After the application process, the LAC was told that it had ten weeks to convene and discuss the upcoming December hearing about the proposed expansion of Laidlaw Environmental. In this short amount of time, the LAC battled not with Laidlaw Environmental, but rather with the county. It appeared to many as if the county would not let the committee run their own meetings. The committee wanted control—the ability to set their own agenda and hire outside consultants. However, the county did not want to grant this authority to the LAC. Ten weeks later, in December, Laidlaw Environmental proceeded with the hearing and the Board of Supervisors disbanded the LAC. Montoya said that “the Board knew beforehand they would approve the dump” and that “they were just going through the motions”.

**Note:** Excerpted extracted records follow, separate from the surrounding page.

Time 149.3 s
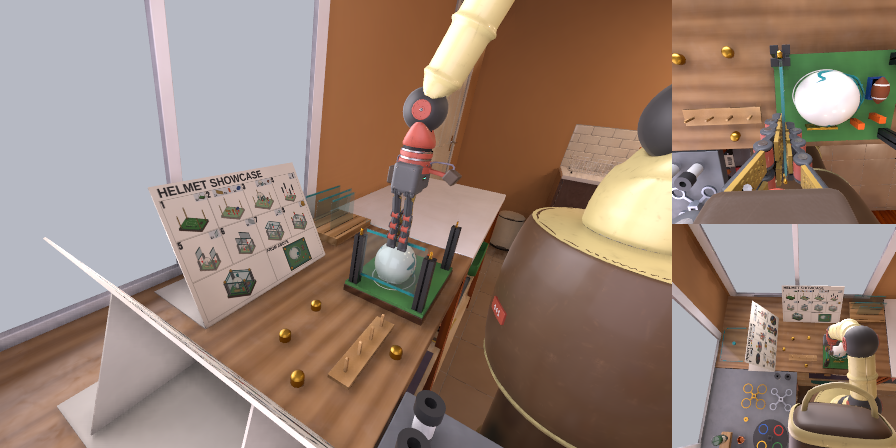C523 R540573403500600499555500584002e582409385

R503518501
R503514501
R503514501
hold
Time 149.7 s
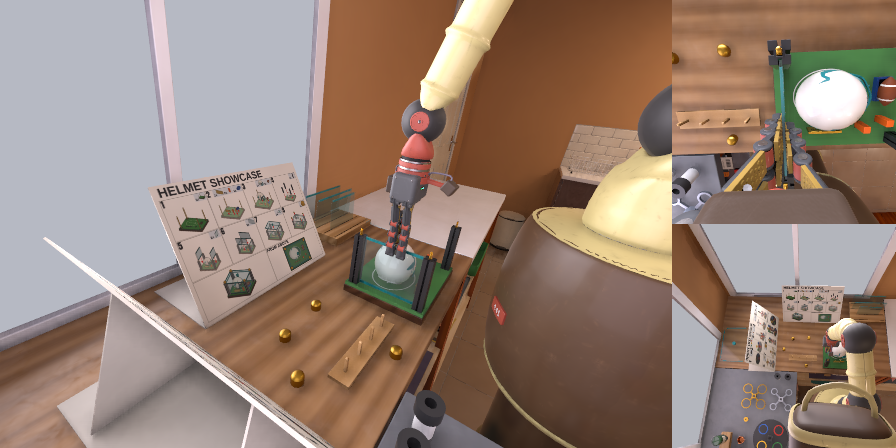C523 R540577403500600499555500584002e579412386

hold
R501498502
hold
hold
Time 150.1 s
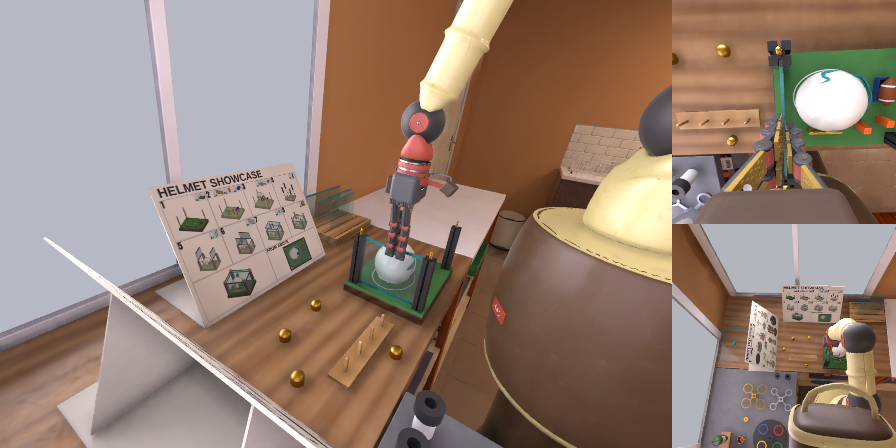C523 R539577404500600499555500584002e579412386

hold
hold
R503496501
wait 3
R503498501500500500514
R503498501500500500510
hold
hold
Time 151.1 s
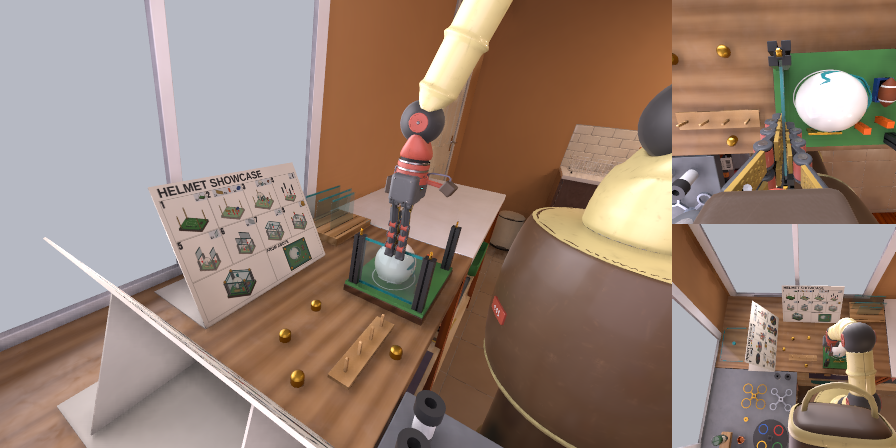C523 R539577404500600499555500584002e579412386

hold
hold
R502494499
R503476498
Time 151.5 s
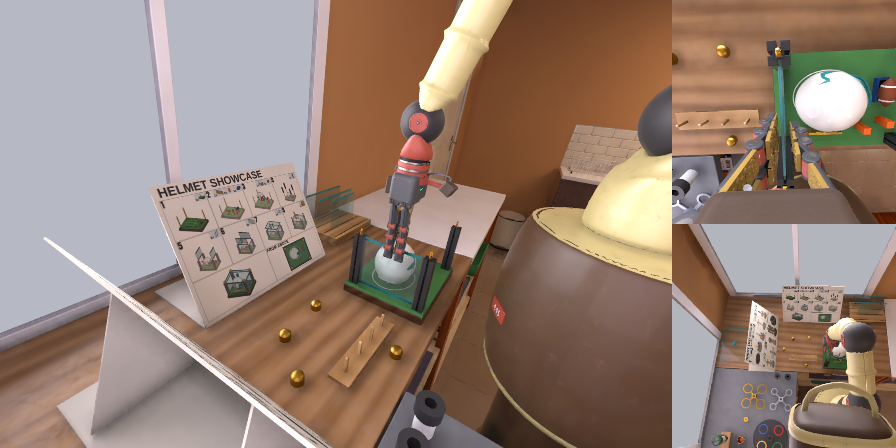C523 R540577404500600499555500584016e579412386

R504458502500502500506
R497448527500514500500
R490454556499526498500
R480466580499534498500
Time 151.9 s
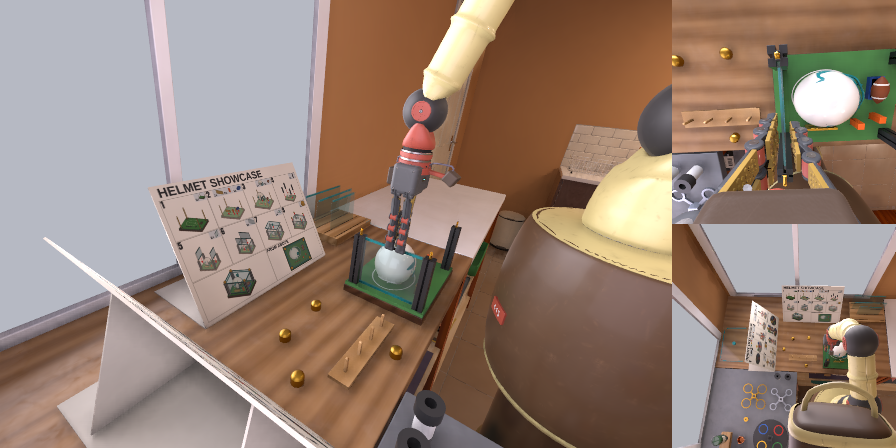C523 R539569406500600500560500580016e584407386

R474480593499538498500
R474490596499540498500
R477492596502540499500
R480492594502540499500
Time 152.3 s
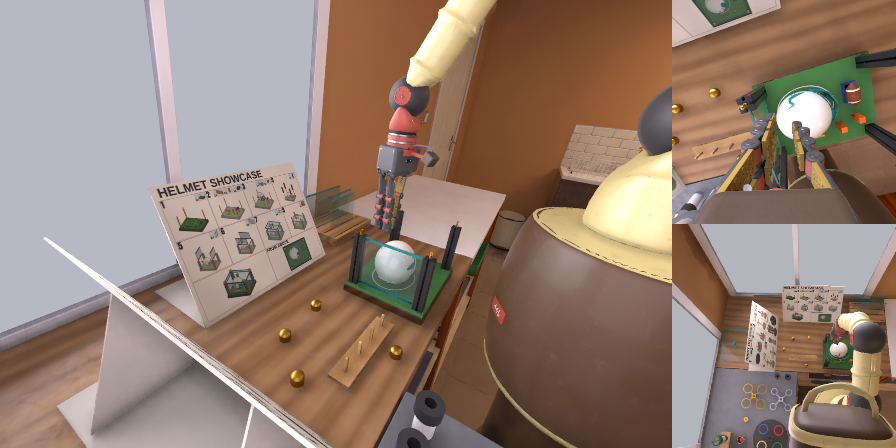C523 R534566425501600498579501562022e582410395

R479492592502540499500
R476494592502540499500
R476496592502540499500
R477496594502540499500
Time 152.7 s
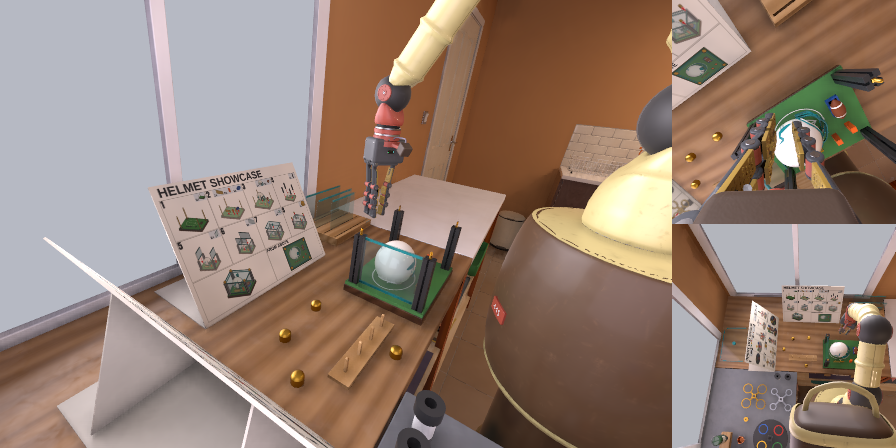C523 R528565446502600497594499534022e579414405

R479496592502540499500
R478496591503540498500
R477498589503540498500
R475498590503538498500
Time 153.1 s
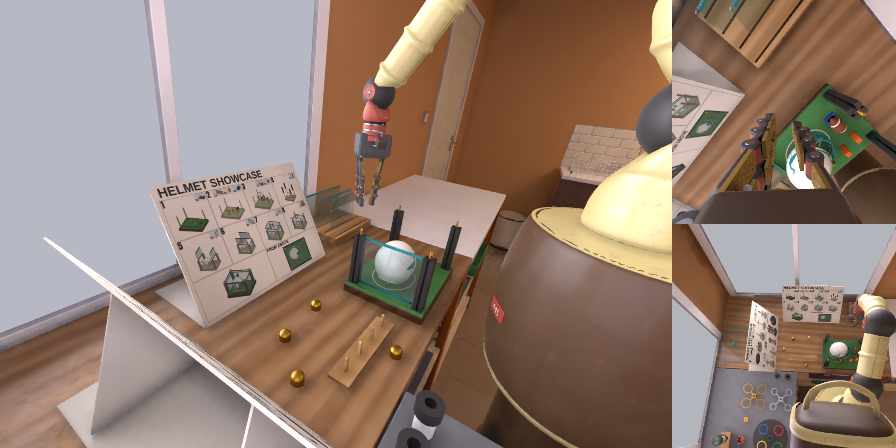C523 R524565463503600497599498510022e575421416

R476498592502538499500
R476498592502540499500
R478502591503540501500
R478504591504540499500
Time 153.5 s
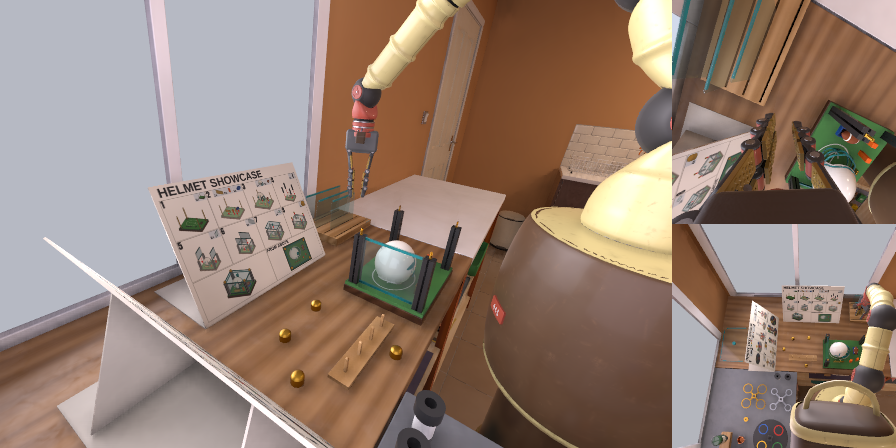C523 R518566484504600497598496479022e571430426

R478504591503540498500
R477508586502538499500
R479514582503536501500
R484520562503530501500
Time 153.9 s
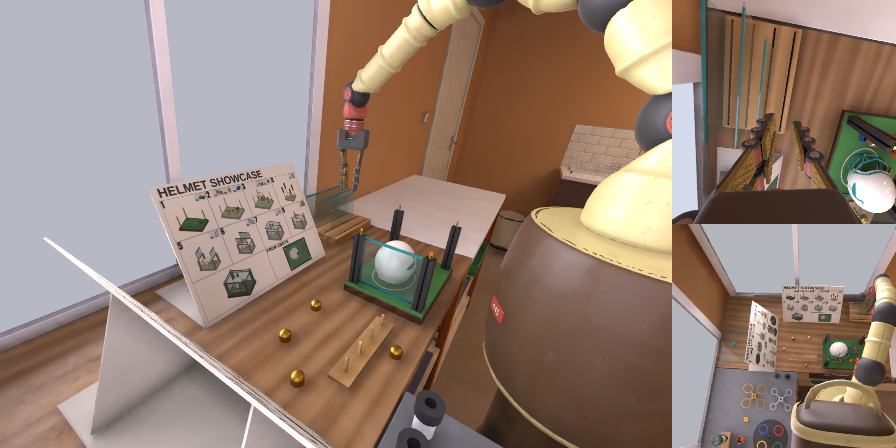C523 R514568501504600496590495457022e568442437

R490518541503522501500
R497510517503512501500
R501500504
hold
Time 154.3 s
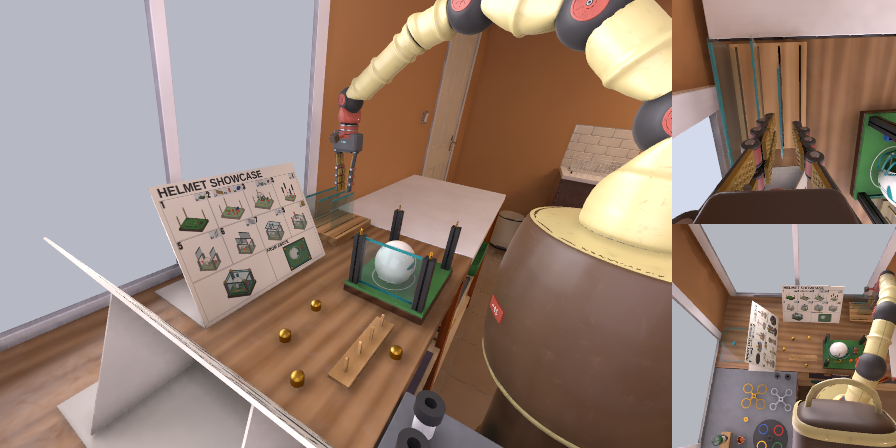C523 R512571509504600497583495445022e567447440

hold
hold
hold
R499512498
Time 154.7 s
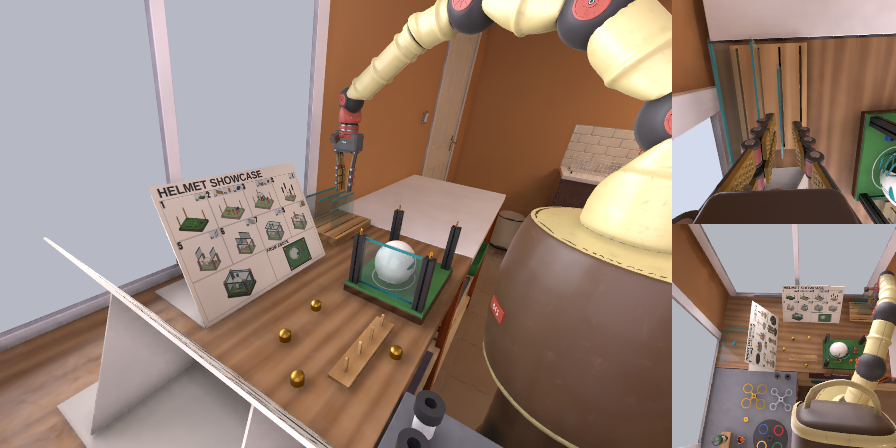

A major divider in the struggle of Buttonwillow against Laidlaw Environmental was the issue of race. While the LAC could have spent time gathering community support and increasing awareness about the toxins, the committee members were instead battling racial discrimination and a debate with the county about Spanish translation. A local community group, known as Padres Hacia una Vida Mejor, worked for these particular rights. Furthermore, the translation issue seemed to create a division among the county's residents. For example, in their efforts to institute Spanish translation of the EIR and public hearings, the Latino residents isolated themselves from the black and white people in the community. Many English-speaking residents did not support the translation and felt that speaking English was key if Latinos “wanted to live in [their] country”. Because of these divisions, a racial streak emerged in the community, further dividing the community and decreasing the strength of their resistance.

The struggles of the Buttonwillow community still persist, and even as the residents make progress, they also face additional setbacks. Many of the myths that are often disproved by similar environmental justice cases apply to Buttonwillow. One of the primary myths initially believed by communities facing environmental injustice is that the government is “on our side.” According to Luke W. Cole, this myth is shared more widely among white Americans than among minorities, probably because minorities have historically faced several levels of governmental injustice.